In theory, guilt has a positive effect when it encourages better behaviour. Everyone could use some improvement. But the guilt of the West, as Bruckner correctly sees it, takes a morose and cynical pleasure in moral failure.
“We Euro-Americans,” Bruckner argues, “are supposed to have only one obligation: endlessly atoning for what we have inflicted on other parts of humanity.”
Bruckner identifies guilt as an indirect form of self-glorification. Popular American memoirs express the same syndrome when the authors describe, for large audiences, their earlier lives of degradation as alcoholics or drug addicts. Old sins become the basis of a new importance. In the same way, Europe’s barbarity in the fascist and communist eras gives it the authority of an expert witness.
This is, of course, a classic Christian trope, used to great effect by Augustine in his Confessions.
It acknowledges, of course, only the barbarity of the West. For the crimes of non-Western states, the West likes to find extenuating circumstances, a way of denying them responsibility.
Bruckner was one of the New Philosophers who emerged in Paris in the 1970s. They were passionate anti-communists, more academic yet more flamboyant cousins of the American neo-conservatives. In 1983, Bruckner created intense discussion with The Tears of the White Man: Compassion as Contempt, a vehement critique of the West’s sentimental and mainly unsuccessful aid programs. He influenced many writers, though perhaps fewer policy makers. His fiction can generate as much controversy as his essays. (One novel became the basis for an unfortunate Roman Polanski film, Bitter Moon.)
In the 1990s, Bruckner argued in favour of military action against Serbia in Croatia, Bosnia and Kosovo. He supported the war against Saddam Hussein but later decided the human cost was insupportable. Even so, he writes in The Tyranny of Guilt that the pacifists who paraded against George W. Bush in 2003 were supporting one of the worst dictatorships in the Middle East. He sets down a typically rueful conclusion: “Iraq was an exemplary case of the double bind: whether one approved of the intervention or not, one was wrong.”
I can go with that formulation.
Israel has suffered spectacular collateral damage from Western masochism. We might guess that Europeans would empathize with the state of Israel, which was in large part founded by Europeans on mainly European models. But those in the West who consider their own history shameful find it natural to dislike its offspring in the Middle East. Pathological hatred of Israel has reached grotesque levels in Europe.

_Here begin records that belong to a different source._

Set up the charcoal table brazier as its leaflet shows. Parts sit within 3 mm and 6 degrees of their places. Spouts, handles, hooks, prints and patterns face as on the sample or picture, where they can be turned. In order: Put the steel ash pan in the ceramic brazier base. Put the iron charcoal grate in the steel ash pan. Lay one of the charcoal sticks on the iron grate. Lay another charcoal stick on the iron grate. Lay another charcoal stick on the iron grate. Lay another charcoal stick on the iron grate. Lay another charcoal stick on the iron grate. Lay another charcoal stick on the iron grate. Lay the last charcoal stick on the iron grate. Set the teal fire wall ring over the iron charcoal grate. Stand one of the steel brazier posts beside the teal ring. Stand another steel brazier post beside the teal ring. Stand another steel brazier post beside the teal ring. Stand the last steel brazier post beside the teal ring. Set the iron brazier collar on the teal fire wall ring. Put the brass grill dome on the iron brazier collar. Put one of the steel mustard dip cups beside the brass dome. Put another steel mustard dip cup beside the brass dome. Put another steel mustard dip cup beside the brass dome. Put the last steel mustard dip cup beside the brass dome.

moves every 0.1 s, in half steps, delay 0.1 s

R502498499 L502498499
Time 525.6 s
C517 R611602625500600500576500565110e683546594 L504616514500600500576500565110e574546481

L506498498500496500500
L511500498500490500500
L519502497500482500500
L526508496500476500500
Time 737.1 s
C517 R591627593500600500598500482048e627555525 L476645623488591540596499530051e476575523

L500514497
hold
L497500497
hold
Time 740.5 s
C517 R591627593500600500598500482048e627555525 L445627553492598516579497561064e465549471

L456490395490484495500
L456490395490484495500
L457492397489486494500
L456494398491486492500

Bruckner, no admirer of recent Israeli governments, nevertheless suspects that supporters of the Palestinians are essentially Europeans pursuing their own guilt trips in a foreign theatre. He agrees with Bernard Lewis’s remark that for many people, “the Arabs are in truth nothing more than a stick for beating the Jews.”
Actually, that means they’re not pursuing their own guilt trips, but scape-goating the Jews. In other words, the one place they’ll allow themselves to stop guilting themselves and go after someone else, is when it comes to the Jews.
Why do those who love the Palestinians never march for the Chechens, the Tibetans, the Sudanese, the Congolese? People who speechify endlessly on the Palestinians show no interest in the Uighurs. Those who care about only one of the world’s downtrodden peoples naturally arouse suspicion that something other than humanitarian feeling is behind their rhetoric.
Europe displays its paralytic guilt complex, Bruckner notes, even on its common currency. Once the great artists of Europe (and some not-so-great monarchs and politicians) appeared on European money. Travellers in Europe found themselves paying their bills in Michelangelo, Cervantes or Voltaire. No longer. The European heritage has disappeared from the cash, to be replaced by unidentifiable arches, bridges and doors. Artists are too blatantly specific — too European, in fact. Chastened by its history and terrified by its enemies, Europe prefers to advertise nothingness.